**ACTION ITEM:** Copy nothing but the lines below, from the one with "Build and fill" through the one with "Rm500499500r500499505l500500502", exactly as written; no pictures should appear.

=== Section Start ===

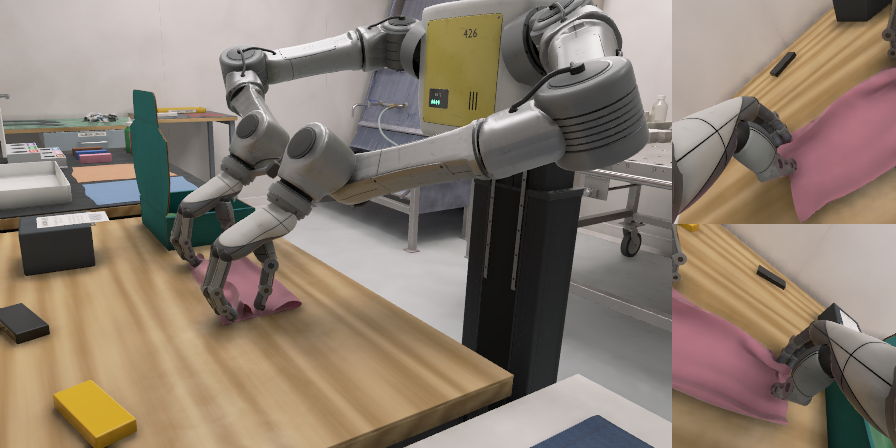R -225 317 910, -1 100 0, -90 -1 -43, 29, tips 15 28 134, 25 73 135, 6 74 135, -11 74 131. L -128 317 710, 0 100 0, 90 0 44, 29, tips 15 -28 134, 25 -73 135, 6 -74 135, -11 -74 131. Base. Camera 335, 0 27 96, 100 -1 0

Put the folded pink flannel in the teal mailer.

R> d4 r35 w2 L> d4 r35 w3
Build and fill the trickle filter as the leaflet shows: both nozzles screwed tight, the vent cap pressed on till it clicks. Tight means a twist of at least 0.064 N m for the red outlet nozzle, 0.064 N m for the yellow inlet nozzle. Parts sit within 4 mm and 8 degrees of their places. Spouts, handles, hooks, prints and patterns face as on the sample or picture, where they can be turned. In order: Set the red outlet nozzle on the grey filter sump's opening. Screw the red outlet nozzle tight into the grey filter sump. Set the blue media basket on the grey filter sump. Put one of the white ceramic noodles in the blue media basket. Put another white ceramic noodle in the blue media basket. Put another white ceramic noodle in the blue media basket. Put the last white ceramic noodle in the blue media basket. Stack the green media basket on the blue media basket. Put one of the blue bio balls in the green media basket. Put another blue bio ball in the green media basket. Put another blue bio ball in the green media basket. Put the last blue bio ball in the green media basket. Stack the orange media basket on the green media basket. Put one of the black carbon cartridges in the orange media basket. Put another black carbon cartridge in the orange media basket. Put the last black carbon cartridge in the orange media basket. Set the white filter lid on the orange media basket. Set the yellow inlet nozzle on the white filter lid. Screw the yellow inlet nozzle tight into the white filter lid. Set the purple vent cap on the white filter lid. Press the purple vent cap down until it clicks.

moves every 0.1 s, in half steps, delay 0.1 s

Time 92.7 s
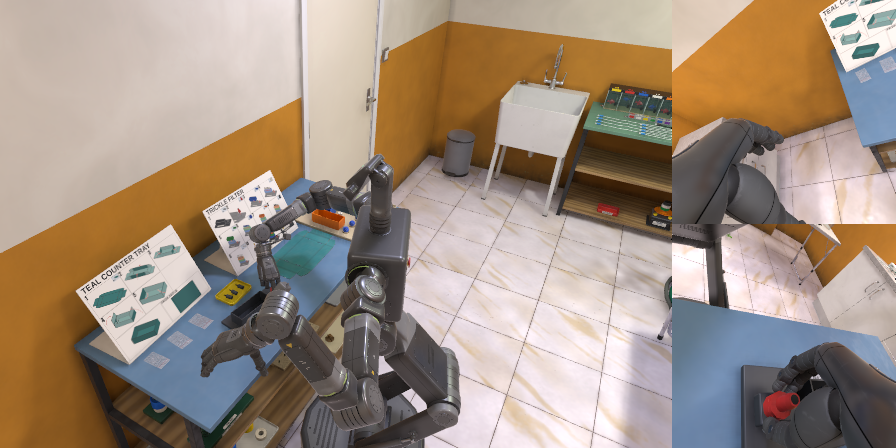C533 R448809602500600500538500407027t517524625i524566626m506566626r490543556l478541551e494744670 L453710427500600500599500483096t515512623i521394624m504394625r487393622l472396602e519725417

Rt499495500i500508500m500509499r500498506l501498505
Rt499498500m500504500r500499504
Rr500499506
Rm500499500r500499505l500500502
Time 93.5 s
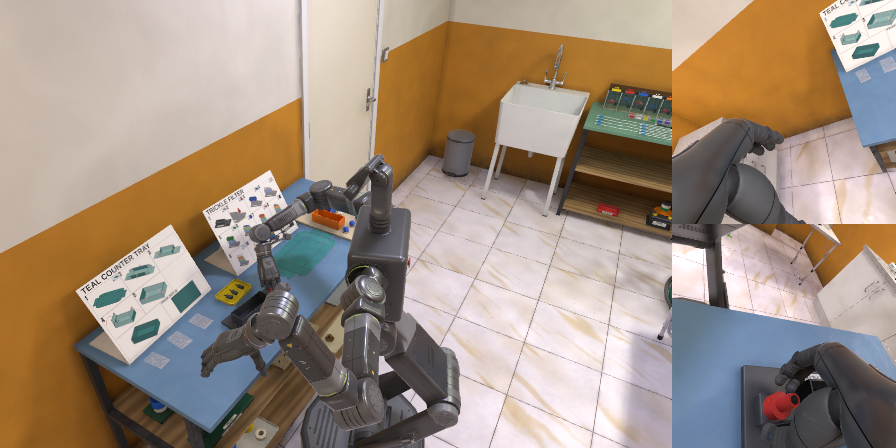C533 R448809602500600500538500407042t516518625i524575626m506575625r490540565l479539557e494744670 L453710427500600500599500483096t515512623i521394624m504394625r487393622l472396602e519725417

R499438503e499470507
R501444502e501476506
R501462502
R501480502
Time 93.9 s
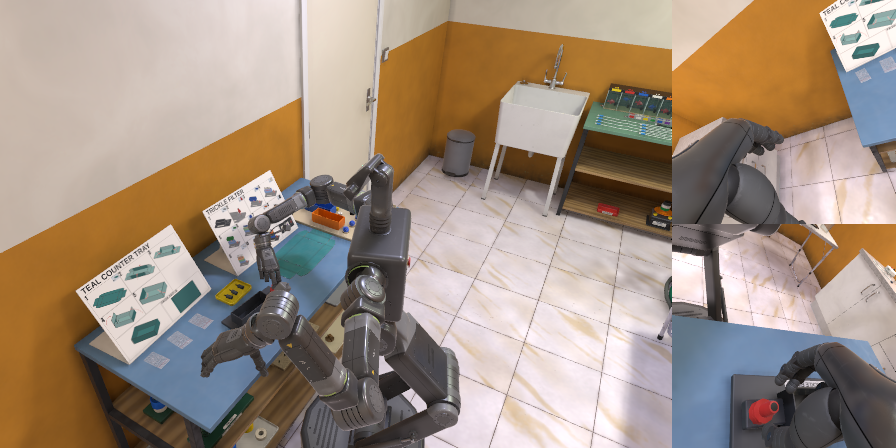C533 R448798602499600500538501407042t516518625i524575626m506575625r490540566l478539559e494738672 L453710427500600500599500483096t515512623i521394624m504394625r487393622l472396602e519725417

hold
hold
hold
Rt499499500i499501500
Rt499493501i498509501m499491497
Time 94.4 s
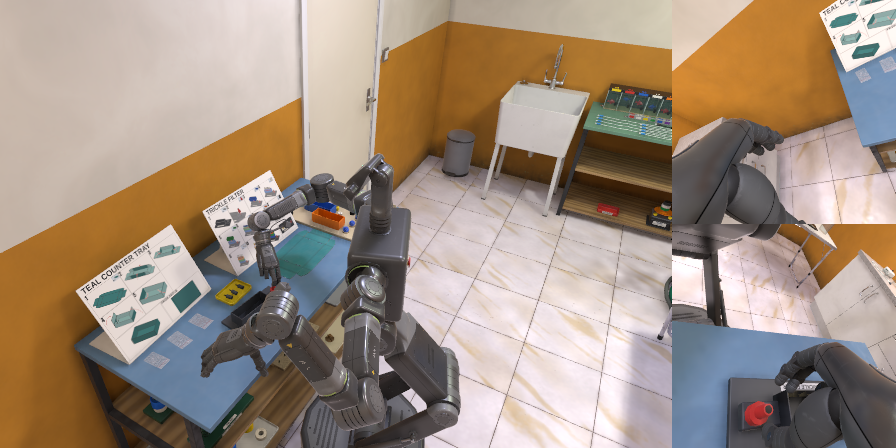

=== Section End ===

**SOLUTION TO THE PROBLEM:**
Build and fill the trickle filter as the leaflet shows: both nozzles screwed tight, the vent cap pressed on till it clicks. Tight means a twist of at least 0.064 N m for the red outlet nozzle, 0.064 N m for the yellow inlet nozzle. Parts sit within 4 mm and 8 degrees of their places. Spouts, handles, hooks, prints and patterns face as on the sample or picture, where they can be turned. In order: Set the red outlet nozzle on the grey filter sump's opening. Screw the red outlet nozzle tight into the grey filter sump. Set the blue media basket on the grey filter sump. Put one of the white ceramic noodles in the blue media basket. Put another white ceramic noodle in the blue media basket. Put another white ceramic noodle in the blue media basket. Put the last white ceramic noodle in the blue media basket. Stack the green media basket on the blue media basket. Put one of the blue bio balls in the green media basket. Put another blue bio ball in the green media basket. Put another blue bio ball in the green media basket. Put the last blue bio ball in the green media basket. Stack the orange media basket on the green media basket. Put one of the black carbon cartridges in the orange media basket. Put another black carbon cartridge in the orange media basket. Put the last black carbon cartridge in the orange media basket. Set the white filter lid on the orange media basket. Set the yellow inlet nozzle on the white filter lid. Screw the yellow inlet nozzle tight into the white filter lid. Set the purple vent cap on the white filter lid. Press the purple vent cap down until it clicks.

moves every 0.1 s, in half steps, delay 0.1 s

Time 92.7 s
C533 R448809602500600500538500407027t517524625i524566626m506566626r490543556l478541551e494744670 L453710427500600500599500483096t515512623i521394624m504394625r487393622l472396602e519725417

Rt499495500i500508500m500509499r500498506l501498505
Rt499498500m500504500r500499504
Rr500499506
Rm500499500r500499505l500500502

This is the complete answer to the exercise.